Для того чтобы по-современному организовать работу, мы должны, прежде всего, знать, во что она нам обходится сейчас и что даст нам улучшенная организация, механизация и рационализация. Кстати, не та рационализация, что мне показали на примере кресла в центральном посту. Изумительное кресло! Теперь вахтенному механику не хватает только, чтобы это кресло разъезжало по посту, чтобы он мог, не вставая, обозревать все приборы. Такую рационализацию знал еще Гоголь: помните, как у него галушки со сметаной сами прыгали Пацюку в рот? А вы на это кресло убили трое суток рабочего времени. Кстати, стул, стоявший там ранее, был отличный, мягкий, с подлокотниками. Вон штурмана всю вахту проводят на своих двоих – и хоть бы что, меньше спать хотят. Так что давайте начинать не с кресла!

Как проходит этот рейс? Мы идем с опережением графика, и для того, чтобы это опережение сохранилось, нам достаточно иметь превышение плановой скорости на три десятых узла. Маршрут выбран оптимальный, и из авторулевого точности большей, чем техника позволяет, не выжмешь. Задержку со средиземноморским штормом мы уже ликвидировали. Но из Ленинграда с аналогичным грузом вышел «Вышний Волочёк». Когда мы подходили к Гибралтару, он был у Кейп-Врейча, на сто пятьдесят миль ближе нас. Теперь он тоже где-то на полпути. Значит, один из нас по приходе на Кубу будет простаивать. Так что план этого рейса зависит от бога и от стармеха. Если погода будет благоприятной, а дизель – работать, как на ходовых испытаниях, мы попробуем успеть раньше. Но, товарищи, «Вышний Волочёк» недавно доковался и имеет преимущество в скорости.

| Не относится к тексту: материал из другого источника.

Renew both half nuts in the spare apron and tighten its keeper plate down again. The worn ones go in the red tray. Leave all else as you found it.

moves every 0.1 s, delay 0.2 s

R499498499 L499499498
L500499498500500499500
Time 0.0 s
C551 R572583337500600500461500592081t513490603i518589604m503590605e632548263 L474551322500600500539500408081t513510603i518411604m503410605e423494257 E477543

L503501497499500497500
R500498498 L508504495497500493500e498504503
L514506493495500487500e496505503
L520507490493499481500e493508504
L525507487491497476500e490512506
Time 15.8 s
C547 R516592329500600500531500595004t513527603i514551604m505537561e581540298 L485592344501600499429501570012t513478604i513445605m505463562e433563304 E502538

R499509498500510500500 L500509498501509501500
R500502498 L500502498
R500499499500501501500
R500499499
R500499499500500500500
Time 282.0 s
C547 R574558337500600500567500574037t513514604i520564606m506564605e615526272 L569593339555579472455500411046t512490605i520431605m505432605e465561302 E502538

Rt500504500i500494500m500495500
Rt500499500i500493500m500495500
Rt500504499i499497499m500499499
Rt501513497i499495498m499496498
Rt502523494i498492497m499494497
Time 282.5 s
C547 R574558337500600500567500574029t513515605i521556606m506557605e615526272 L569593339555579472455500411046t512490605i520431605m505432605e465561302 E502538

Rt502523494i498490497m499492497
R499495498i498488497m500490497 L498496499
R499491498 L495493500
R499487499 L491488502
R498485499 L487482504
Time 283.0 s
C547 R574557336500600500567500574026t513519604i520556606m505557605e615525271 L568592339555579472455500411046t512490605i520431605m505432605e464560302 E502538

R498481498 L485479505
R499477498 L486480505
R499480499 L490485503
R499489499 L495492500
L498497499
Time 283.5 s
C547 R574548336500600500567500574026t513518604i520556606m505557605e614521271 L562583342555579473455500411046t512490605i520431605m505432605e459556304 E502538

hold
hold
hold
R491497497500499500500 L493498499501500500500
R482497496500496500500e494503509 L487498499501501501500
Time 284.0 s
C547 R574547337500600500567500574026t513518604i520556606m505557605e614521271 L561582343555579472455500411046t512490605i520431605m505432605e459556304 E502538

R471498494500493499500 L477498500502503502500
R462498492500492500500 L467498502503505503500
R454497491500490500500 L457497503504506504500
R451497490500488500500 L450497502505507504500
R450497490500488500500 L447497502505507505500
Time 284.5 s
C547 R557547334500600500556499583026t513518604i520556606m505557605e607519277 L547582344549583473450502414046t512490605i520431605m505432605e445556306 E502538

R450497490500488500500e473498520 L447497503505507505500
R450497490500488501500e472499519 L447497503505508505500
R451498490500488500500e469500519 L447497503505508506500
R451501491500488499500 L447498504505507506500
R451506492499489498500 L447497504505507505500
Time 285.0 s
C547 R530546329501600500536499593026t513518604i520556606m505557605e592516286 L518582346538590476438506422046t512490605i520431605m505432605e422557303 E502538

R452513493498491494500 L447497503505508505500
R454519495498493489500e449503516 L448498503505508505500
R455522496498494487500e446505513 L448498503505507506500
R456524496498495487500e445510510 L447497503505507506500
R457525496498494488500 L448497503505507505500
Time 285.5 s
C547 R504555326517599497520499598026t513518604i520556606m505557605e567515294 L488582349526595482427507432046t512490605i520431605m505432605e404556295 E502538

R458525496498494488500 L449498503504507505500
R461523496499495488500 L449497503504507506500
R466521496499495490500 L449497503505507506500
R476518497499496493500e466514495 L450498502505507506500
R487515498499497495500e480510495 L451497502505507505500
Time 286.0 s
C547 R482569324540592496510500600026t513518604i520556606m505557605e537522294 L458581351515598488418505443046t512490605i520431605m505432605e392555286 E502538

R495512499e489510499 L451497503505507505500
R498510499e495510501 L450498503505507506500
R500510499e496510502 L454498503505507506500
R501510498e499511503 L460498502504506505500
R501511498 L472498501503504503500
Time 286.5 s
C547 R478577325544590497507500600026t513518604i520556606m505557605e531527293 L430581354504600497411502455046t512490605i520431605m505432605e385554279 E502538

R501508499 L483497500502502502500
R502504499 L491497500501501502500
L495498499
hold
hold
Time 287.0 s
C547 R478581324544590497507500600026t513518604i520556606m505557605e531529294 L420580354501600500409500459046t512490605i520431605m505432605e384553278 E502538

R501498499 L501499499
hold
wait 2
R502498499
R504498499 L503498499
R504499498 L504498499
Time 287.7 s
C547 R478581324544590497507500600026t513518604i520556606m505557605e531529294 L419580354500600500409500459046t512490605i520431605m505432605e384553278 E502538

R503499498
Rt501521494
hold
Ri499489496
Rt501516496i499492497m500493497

И последнее: о тех, кто руководит, то есть о всех здесь присутствующих. Да и не только о командном составе. Мы все здесь – руководители. В конечном счете, мы руководим отношением к труду. Давайте об этом не забывать. Что, Федор Иванович, сказал о профсоюзах Ленин?

– Профсоюзы – это школа коммунизма, – незамедлительно ответил Федя Крюков.

– И как это понимать надо?

– Значит, это, мы в профсоюзах… учимся, как жить при коммунизме, – застенчиво улыбнулся Федя.

– Видите, какая ясность… А Ленин, по-моему, имел в виду кое-что другое: в профсоюзах воспитывается коммунистическое отношение к труду. И соревнование, кроме получения конкретных производственно-финансовых результатов, имеет, так сказать, сверхзадачу, цель, которую мы не всегда видим: внедрить в нас, в людей, то понятие, что труд есть главная ценность жизни.

Ничего лучшего по этому поводу я не скажу, чем уже сказал один великий человек, французский скульптор Огюст Роден. Вот отрывок из его творческого завещания:

«Страстно любите свое призвание. Нет ничего прекраснее его. Оно гораздо возвышеннее, чем думает обыватель.

Художник подает великий пример. Он страстно любит свою профессию: самая высокая награда для него – радость творчества. К сожалению, в наше время многие презирают, ненавидят свою работу. Но мир будет счастлив только тогда, когда у каждого человека будет душа художника, иначе говоря, когда каждый будет находить радость в своем труде».

Тут уж, повторяю, мне больше добавить нечего. – И Виталий Павлович постучал кулаком по листку бумаги на ладони.